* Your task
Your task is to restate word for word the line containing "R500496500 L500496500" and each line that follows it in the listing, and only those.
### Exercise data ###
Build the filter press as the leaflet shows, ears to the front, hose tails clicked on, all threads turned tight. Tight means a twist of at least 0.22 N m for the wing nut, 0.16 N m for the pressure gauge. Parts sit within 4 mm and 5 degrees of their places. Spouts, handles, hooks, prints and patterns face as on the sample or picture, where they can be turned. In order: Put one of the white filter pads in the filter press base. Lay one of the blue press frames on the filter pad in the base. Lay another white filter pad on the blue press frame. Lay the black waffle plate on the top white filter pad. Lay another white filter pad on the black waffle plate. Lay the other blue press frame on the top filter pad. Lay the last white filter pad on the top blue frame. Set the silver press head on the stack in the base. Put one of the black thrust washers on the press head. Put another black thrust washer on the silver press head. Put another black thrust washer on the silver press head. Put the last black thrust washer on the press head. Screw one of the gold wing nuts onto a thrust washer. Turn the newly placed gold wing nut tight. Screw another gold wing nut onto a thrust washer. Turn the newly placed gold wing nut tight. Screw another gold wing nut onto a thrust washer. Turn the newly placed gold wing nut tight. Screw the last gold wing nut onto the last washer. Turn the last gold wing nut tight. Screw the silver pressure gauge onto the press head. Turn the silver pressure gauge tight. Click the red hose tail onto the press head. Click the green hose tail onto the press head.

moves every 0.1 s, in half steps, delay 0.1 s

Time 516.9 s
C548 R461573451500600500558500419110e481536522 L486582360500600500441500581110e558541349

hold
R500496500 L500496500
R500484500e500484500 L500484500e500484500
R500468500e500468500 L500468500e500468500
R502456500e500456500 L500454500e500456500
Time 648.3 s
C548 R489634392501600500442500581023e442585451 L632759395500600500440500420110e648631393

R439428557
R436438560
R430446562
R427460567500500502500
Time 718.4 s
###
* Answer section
R500496500 L500496500
R500484500e500484500 L500484500e500484500
R500468500e500468500 L500468500e500468500
R502456500e500456500 L500454500e500456500
Time 648.3 s
C548 R489634392501600500442500581023e442585451 L632759395500600500440500420110e648631393

R439428557
R436438560
R430446562
R427460567500500502500
Time 718.4 s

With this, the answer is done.